Hover above the clouds
Wise people ignore insults, for those who are annoyed about it, punish themselves for the mistakes of others. If you realize immediately that they are annoyed, give the attacker power over themselves, and you should not allow anyone.
Therefore, consider an attack and the situation from the outside and make the dispute the actual topic of the conversation. Take an example from the verse of German singer-songwriter Reinhard Mey: "Above the clouds ... what would seem big and important here would suddenly become void and small."
Get off on the Feldherren hill
What can help you with this is your own model, some call this the Inner Field Hill. If this is too militant for you, then imagine that you have angel wings for the same purpose and can always stand out for a different perspective, to look at something from the outside and beyond.
The idea of the angel wings creates an additional phenomenon. If you go through the city with it, you will experience that people actually leave you more room. Wings just need space ... The best way to get to the meta level is through ego messages or sentences like these:
- "Which rules apply here?"
- "Do we want to treat each other like this?"
- "How important is that?"
- "What should be discussed here in priority?"
- "Does that bring us closer to our goal?"
- "What shoud that?"
The last question forces a justification. You look at the situation from the outside and at the same time get your opponent out of his way of thinking. Through I-messages, we express expectations, desires, ideas and feelings. So do not pretend that we're unassailable or always cool when we're attacked!
First, we should first be aware of our feelings before we address them in the second step. This draws attention away from the attack on the relationship with the attacker. No one can say to you: "You feel wrong." Or: "You do not feel that way." Or: "That's not true." Once the relationship has been clarified, you will quickly find a solution on the factual level.
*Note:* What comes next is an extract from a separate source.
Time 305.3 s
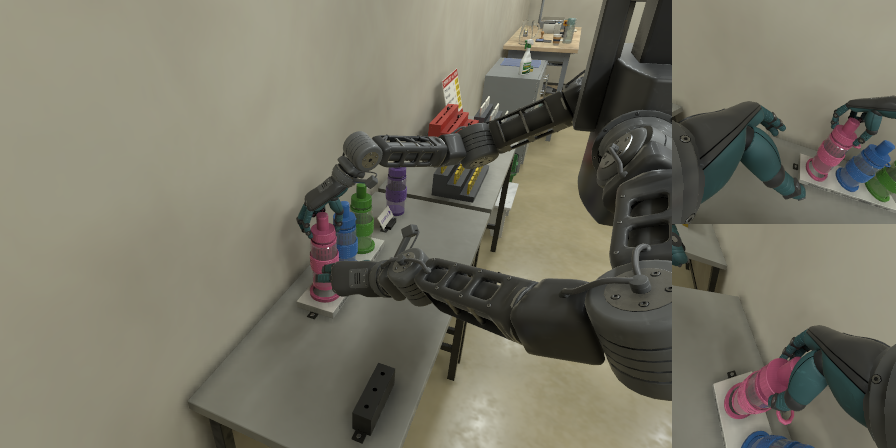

Save energy for the essentials
Also consider how important an issue is to you. Pick up your energy for the essentials. "You are absolutely incompetent!" Possible answers:
- "It may be that the report does not meet your expectations. Still, that's not a reason you treat me that way. "
- "I wondered about the blanket rejection of my proposal. Please explain in detail what exactly speaks against XY. "
- "Your statement is inappropriate."
- "I find that very hurtful!"
Another option is to address the other's behavior: "Mr. Miller, why are you reacting so indignantly now?"